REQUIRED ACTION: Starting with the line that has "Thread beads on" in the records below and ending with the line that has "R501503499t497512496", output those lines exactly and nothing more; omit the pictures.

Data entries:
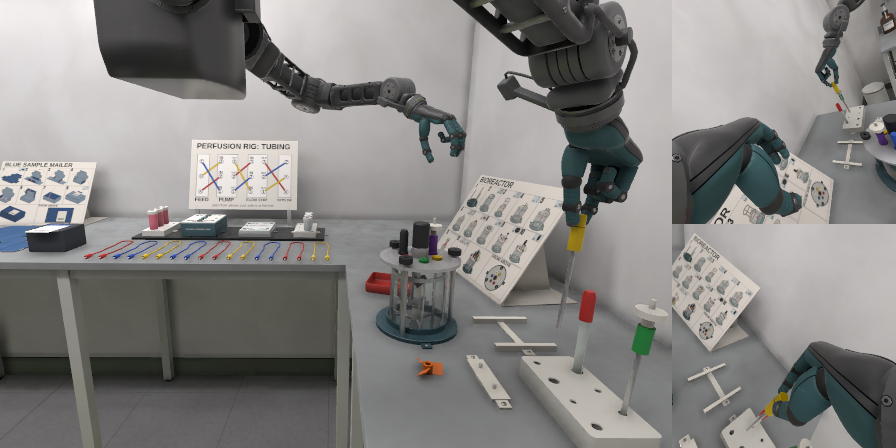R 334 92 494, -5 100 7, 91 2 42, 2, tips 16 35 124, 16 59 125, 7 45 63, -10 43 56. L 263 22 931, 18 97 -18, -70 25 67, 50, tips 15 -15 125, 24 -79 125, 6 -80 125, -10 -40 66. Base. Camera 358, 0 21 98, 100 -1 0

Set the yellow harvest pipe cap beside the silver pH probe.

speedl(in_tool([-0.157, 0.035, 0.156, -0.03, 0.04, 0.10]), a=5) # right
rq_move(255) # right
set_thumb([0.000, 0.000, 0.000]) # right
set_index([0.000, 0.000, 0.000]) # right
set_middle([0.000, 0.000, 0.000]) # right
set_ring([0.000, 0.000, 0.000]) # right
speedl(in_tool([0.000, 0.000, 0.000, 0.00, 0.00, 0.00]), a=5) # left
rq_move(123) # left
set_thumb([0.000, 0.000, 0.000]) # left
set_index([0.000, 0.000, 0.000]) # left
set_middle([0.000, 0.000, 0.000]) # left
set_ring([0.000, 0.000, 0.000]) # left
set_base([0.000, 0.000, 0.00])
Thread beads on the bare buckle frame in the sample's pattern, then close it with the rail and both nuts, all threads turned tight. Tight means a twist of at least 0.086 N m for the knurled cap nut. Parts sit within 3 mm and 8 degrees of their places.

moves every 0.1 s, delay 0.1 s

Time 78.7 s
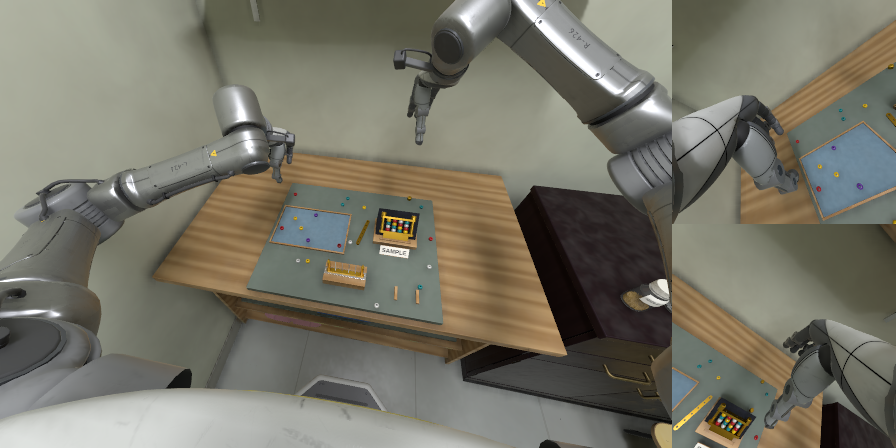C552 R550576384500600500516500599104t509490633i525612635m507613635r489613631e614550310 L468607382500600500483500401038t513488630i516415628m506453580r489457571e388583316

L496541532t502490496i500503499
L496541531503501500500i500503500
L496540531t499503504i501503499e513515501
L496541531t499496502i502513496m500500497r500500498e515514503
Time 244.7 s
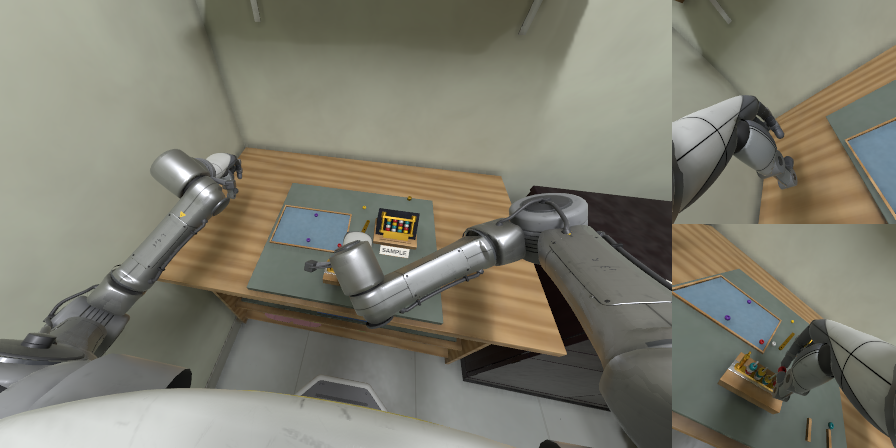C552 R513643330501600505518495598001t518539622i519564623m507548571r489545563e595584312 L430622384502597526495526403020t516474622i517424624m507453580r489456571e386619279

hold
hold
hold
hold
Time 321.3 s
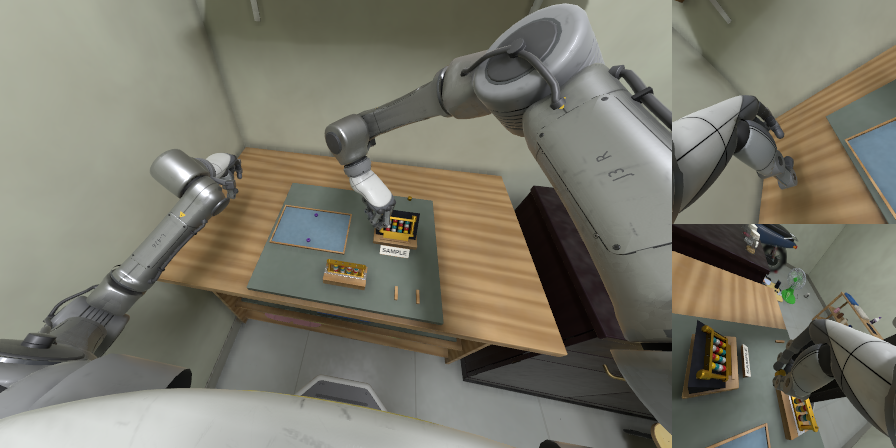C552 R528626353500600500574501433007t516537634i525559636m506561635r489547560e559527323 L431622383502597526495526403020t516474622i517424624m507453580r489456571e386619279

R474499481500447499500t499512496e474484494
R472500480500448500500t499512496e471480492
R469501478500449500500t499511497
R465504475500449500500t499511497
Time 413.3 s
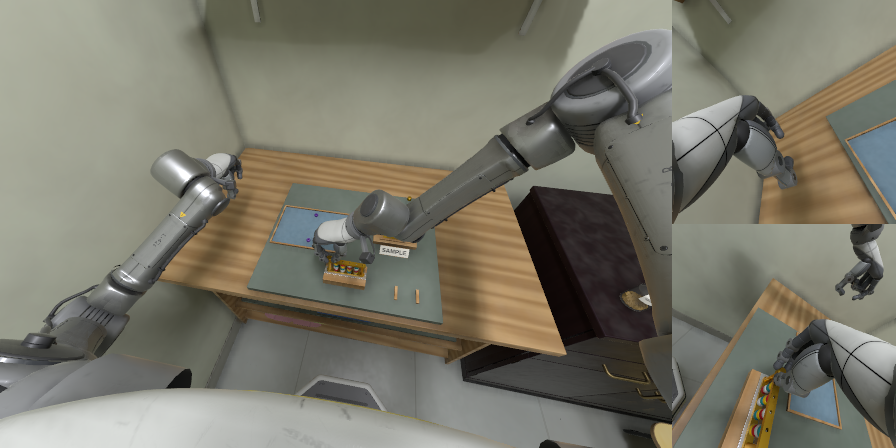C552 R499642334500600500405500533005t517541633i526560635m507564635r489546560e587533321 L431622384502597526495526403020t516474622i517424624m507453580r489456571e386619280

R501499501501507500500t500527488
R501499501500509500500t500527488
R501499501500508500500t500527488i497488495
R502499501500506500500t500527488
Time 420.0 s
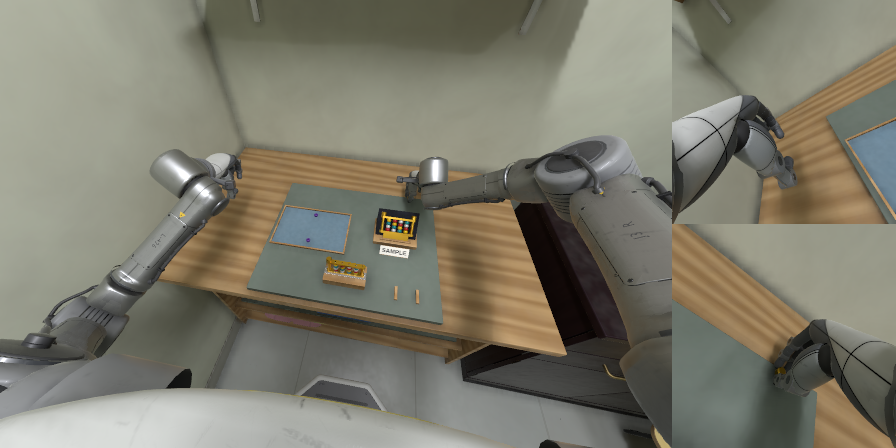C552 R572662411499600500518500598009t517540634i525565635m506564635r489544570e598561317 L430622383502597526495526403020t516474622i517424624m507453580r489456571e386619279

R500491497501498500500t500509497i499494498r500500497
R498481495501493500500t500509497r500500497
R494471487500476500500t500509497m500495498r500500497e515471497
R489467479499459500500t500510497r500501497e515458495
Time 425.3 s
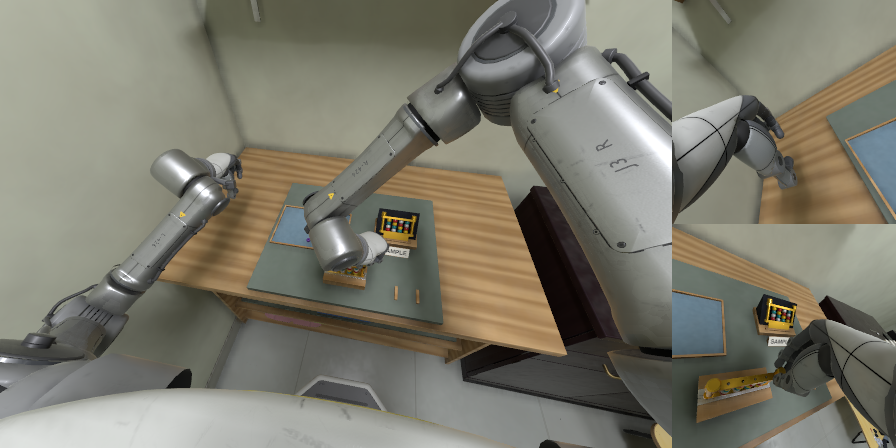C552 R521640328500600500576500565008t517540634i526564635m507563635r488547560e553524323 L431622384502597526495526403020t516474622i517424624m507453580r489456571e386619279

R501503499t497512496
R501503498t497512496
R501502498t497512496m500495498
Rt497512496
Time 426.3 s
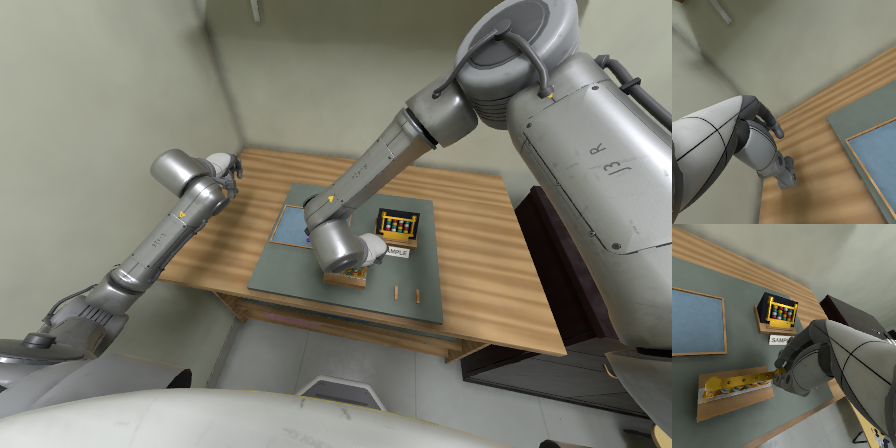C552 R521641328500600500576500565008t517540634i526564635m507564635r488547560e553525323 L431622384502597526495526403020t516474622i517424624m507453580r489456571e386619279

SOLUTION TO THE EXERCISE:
Thread beads on the bare buckle frame in the sample's pattern, then close it with the rail and both nuts, all threads turned tight. Tight means a twist of at least 0.086 N m for the knurled cap nut. Parts sit within 3 mm and 8 degrees of their places.

moves every 0.1 s, delay 0.1 s

Time 78.7 s
C552 R550576384500600500516500599104t509490633i525612635m507613635r489613631e614550310 L468607382500600500483500401038t513488630i516415628m506453580r489457571e388583316

L496541532t502490496i500503499
L496541531503501500500i500503500
L496540531t499503504i501503499e513515501
L496541531t499496502i502513496m500500497r500500498e515514503
Time 244.7 s
C552 R513643330501600505518495598001t518539622i519564623m507548571r489545563e595584312 L430622384502597526495526403020t516474622i517424624m507453580r489456571e386619279

hold
hold
hold
hold
Time 321.3 s
C552 R528626353500600500574501433007t516537634i525559636m506561635r489547560e559527323 L431622383502597526495526403020t516474622i517424624m507453580r489456571e386619279

R474499481500447499500t499512496e474484494
R472500480500448500500t499512496e471480492
R469501478500449500500t499511497
R465504475500449500500t499511497
Time 413.3 s
C552 R499642334500600500405500533005t517541633i526560635m507564635r489546560e587533321 L431622384502597526495526403020t516474622i517424624m507453580r489456571e386619280

R501499501501507500500t500527488
R501499501500509500500t500527488
R501499501500508500500t500527488i497488495
R502499501500506500500t500527488
Time 420.0 s
C552 R572662411499600500518500598009t517540634i525565635m506564635r489544570e598561317 L430622383502597526495526403020t516474622i517424624m507453580r489456571e386619279

R500491497501498500500t500509497i499494498r500500497
R498481495501493500500t500509497r500500497
R494471487500476500500t500509497m500495498r500500497e515471497
R489467479499459500500t500510497r500501497e515458495
Time 425.3 s
C552 R521640328500600500576500565008t517540634i526564635m507563635r488547560e553524323 L431622384502597526495526403020t516474622i517424624m507453580r489456571e386619279

R501503499t497512496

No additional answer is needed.